Hace un mes, volví del primer viaje a mi Irlanda natal en unos cinco años. Han pasado muchas cosas desde la última vez que respiré esos enormes sorbos de aire atlántico: mi madre dejó de beber, el puto Covid cambió el mundo, mi alcoholismo alcanzó su cima, tuve una bebé hermosa, entré en el tratamiento para la adicción, y comencé a procesar los sentimientos muy conflictivos que albergo hacia mis padres. Entonces, como podrás entender, este viaje de regreso a Irlanda fue muy lejano a unas vacaciones. De verdad, he tenido viajes a urgencias que eran más relajantes. Todo lo que puedo decir al respecto por ahora es que cada minuto allí me costó trabajo.
Cuando volví a casa (este viaje consolidó a Madrid como ‘casa’), supe de inmediato que no escribiría nada durante algunas semanas. Este sentimiento (¿premonición?) me cogió de sorpresa, ya que había estado escribiendo de manera regular y con muchas ganas desde que me uní a un colectivo de escritores como parte de mi tratamiento. Sin embargo, y a pesar de la sorpresa, era muy claro. No iba a escribir durante un tiempo. No me entristecí, no entré en pánico por un posible bloqueo creativo, solo escuché a la parte de mí que estaba pidiendo silencio, y le hice caso. ¿Me pregunto si esto es a lo que se refiere la gente iluminada cuando hablan del instinto?
Desde el último día que escribí hasta hoy, ha sido un mes intenso: a ratos tranquilo, a otros doloroso, también extraño, pero sobre todo catártico. Ha sido un mes en el que agregué la palabra quiescente a mi vocabulario, tan desesperada estaba por encontrar una palabra que encapsulara lo que estaba sintiendo.

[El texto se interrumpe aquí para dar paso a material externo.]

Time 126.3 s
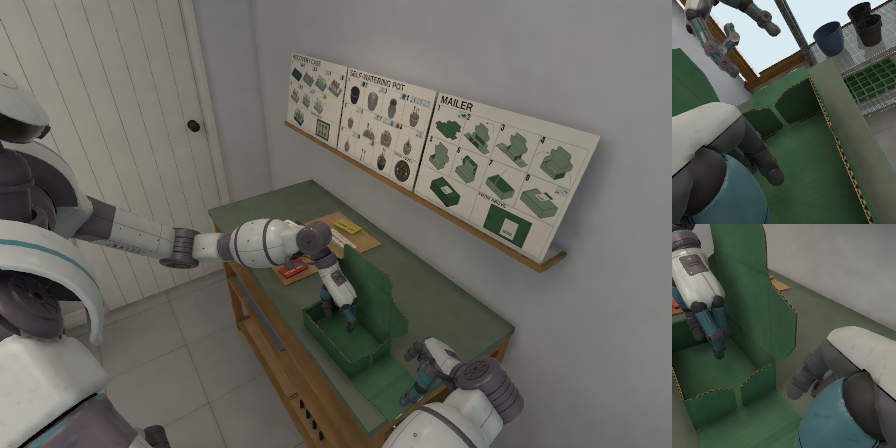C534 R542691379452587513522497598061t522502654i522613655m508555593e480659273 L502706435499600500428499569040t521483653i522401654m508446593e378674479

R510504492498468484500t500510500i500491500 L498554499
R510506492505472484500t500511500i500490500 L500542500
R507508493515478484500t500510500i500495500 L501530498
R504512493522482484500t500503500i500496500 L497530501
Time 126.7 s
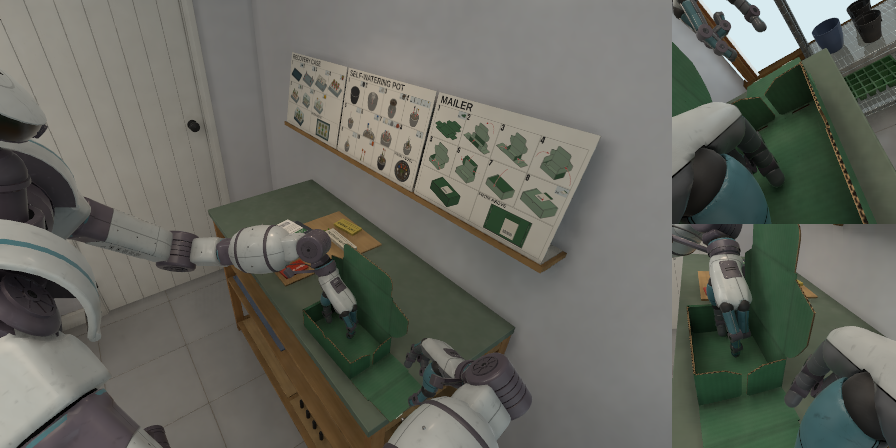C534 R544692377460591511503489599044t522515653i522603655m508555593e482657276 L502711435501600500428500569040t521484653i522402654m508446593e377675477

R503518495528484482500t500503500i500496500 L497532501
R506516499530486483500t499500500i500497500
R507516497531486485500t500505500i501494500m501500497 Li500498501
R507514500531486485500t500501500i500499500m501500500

Una vez que la ola de alivio por estar en casa había rodado sobre mí, debajo de mí, adentro de mí y se fue, me quedé sola conmigo misma. Y la mejor palabra que puedo elegir para describir cómo me sentía era muy, muy pequeña. Diminuta.

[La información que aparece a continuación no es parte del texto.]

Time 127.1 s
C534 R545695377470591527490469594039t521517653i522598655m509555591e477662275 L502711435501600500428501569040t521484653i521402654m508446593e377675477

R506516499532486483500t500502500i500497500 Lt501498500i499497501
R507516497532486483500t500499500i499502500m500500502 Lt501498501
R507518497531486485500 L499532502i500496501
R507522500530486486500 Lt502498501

Cuando digo ‘pequeña’ no quiero decir que me sentía insignificante o inferior. Era pequeña como lo es una piedra lisa y redonda. En Irlanda, había sobrevivido una semana de zarandeo en aguas turbulentas y todos mis bordes afilados se habían erosionado. Era más pequeña que antes, pero también más ligera, más preciosa. Instintivamente (¡¿me estoy convirtiendo un una persona iluminada?!), sentí que se había producido un cambio, muy adentro de mí, y que lo mejor que podía hacer era no mirarlo directamente por un tiempo, no excavar ni desenterrar, sino quedarme quieta y esperar, y cuidar solo la estrata sedimentaria superior, refugiarme en las horas más calurosas del día y taparme durante el frío de la noche.

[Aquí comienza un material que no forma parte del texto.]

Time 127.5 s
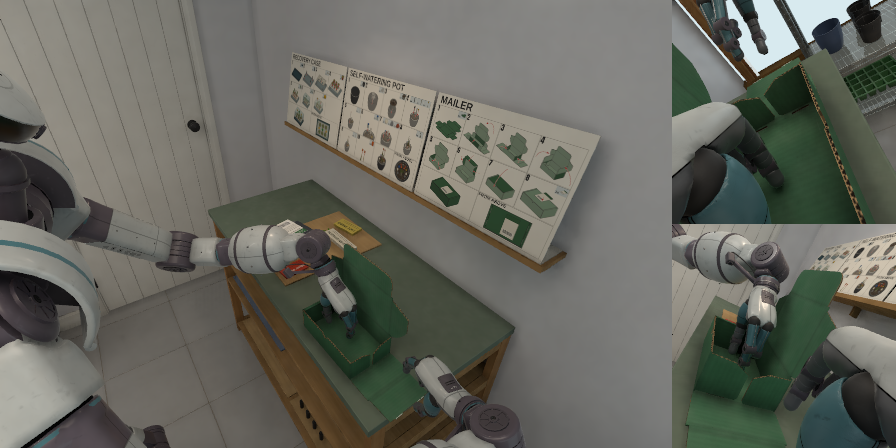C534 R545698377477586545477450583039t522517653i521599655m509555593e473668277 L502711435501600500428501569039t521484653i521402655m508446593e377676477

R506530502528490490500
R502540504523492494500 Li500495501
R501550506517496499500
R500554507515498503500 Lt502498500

En fin, lo que sea que estuviera ocurriendo dentro de mí, sabía que necesitaba silencio. No quería estar con nadie que no formaba parte de mi círculo más íntimo, no tenía ningún interés en la música, cambié el juego bullicioso con mi hija por pintar y hornear cookies, e ignoré mi móvil y mis correos electrónicos. Simplemente puse un pie delante del otro y me sumergí en las aguas profundas de mi alma.